Injection Cracks (Cracks) and Solutions
Injection cracks, also known as crazing, are common defects in the injection molding process. These microscopic cracks appear on or within the product, severely impacting its appearance and mechanical properties. The occurrence of these defects is often closely related to multiple factors, including raw material properties, molding process parameters, and mold design. Cracks can appear as irregular, reticular, radial, or linear patterns, and are more likely to occur at corners, at sudden changes in wall thickness, or in areas of stress concentration. Cracking not only reduces the strength and service life of a product but can also cause it to break during use, posing a safety hazard. Therefore, effective measures must be taken to address this issue.
Improper selection and handling of raw materials is one of the key causes of injection molding cracking. First, impurities or excessive moisture content in the plastic raw materials can affect the material’s melt fluidity and uniformity, easily causing stress concentration during the molding process, which in turn causes cracks. For example, if highly hygroscopic plastics such as polyamide (PA) are not fully dried before molding, the moisture will vaporize at high temperatures, forming bubbles and internal stress, causing the product to crack. Secondly, uneven molecular weight distribution of the raw materials or improper dosage of additives (such as plasticizers and stabilizers) can also cause cracking. An overly wide molecular weight distribution will make the material’s melt viscosity unstable, while excessive additives or poor compatibility with the substrate will destroy the material’s continuity, reduce its mechanical properties, and increase the risk of cracking.
Improper setting of molding process parameters is the main factor causing injection molding cracks.

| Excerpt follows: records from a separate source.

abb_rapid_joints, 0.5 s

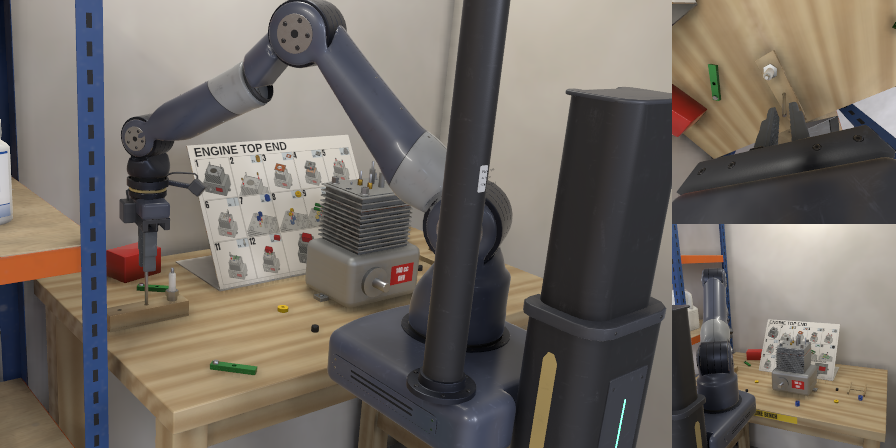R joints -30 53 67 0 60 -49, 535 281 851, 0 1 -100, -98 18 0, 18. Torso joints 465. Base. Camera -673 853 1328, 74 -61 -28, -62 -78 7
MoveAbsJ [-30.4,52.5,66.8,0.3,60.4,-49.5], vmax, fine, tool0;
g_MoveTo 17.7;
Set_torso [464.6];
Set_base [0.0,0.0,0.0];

Excessive injection pressure and long holding time will cause large residual stresses inside the product. When the residual stress exceeds the material’s bearing limit, cracks will appear. For example, during the injection process, if the injection speed is too fast, the flow rate of the molten material in the mold cavity will be uneven, which will easily form eddies and stress concentration at the corners, causing cracks on the product surface. In addition, melt temperature and mold temperature are also key factors. If the melt temperature is too low, the material will not melt fully, the fluidity will be poor, filling will be difficult, and the molding pressure and internal stress will increase; if the mold temperature is too low, the product will cool too quickly, the surface will shrink unevenly, and large thermal stress will be generated, which will cause cracks.
The rationality of mold design also has an important impact on the occurrence of injection molding cracks. Improper mold gate position, number and form will cause turbulent flow and large shear stress of the molten material during the filling process, increasing the possibility of cracking. For example, if the gate is located far away from the thick-walled part of the cavity, the molten material will experience a longer flow path during the filling process, be subjected to greater shear force, and generate internal stress. A poor exhaust system of the mold is also a common problem. If the gas in the cavity cannot be discharged in time, bubbles and pressure will form in the molten material, which will easily cause cracks when the pressure is released. In addition, if the surface roughness of the mold cavity is high or there are sharp angles, undercuts and other structures, the product will be subjected to additional friction and stress during the demolding process, causing surface cracks.
The solution to injection molding cracking requires multiple approaches, including raw material processing, process parameter optimization, and mold improvement. First, it is necessary to strengthen raw material quality control, select high-purity, stable-performance plastic raw materials, and fully dry them according to their properties. For example, hot air drying or vacuum drying can be used for hygroscopic plastics to ensure that the moisture content is within the allowable range. Second, the molding process parameters should be optimized, and the injection pressure and holding pressure should be appropriately reduced, and the holding time should be shortened to reduce residual stress within the product. The melt temperature and mold temperature should be reasonably increased to improve the material’s fluidity and cooling uniformity. For example, for crystalline plastics, the mold temperature can be appropriately increased to promote uniform crystal growth and reduce internal stress.
In terms of mold design and maintenance, the gate location and number should be appropriately set to ensure that the molten material can smoothly and evenly fill the mold cavity and avoid excessive shear stress. Venting slots should be added to the mold to improve exhaust efficiency and promptly expel gas from the cavity. The mold cavity surface should be polished to reduce surface roughness, and sharp angles should be converted to rounded transitions to reduce stress concentration during demolding. Furthermore, during the product design phase, sudden changes in wall thickness should be avoided as much as possible, and a gradual wall thickness design should be adopted to reduce stress differences during the cooling process. For products that have already cracked, internal stress can be eliminated through annealing treatments, such as placing the product in an oven at a certain temperature for a period of time and then slowly cooling it to relieve internal stress and reduce crack propagation. By taking a combination of these measures, the problem of injection molding cracking can be effectively prevented and resolved, improving product quality and reliability.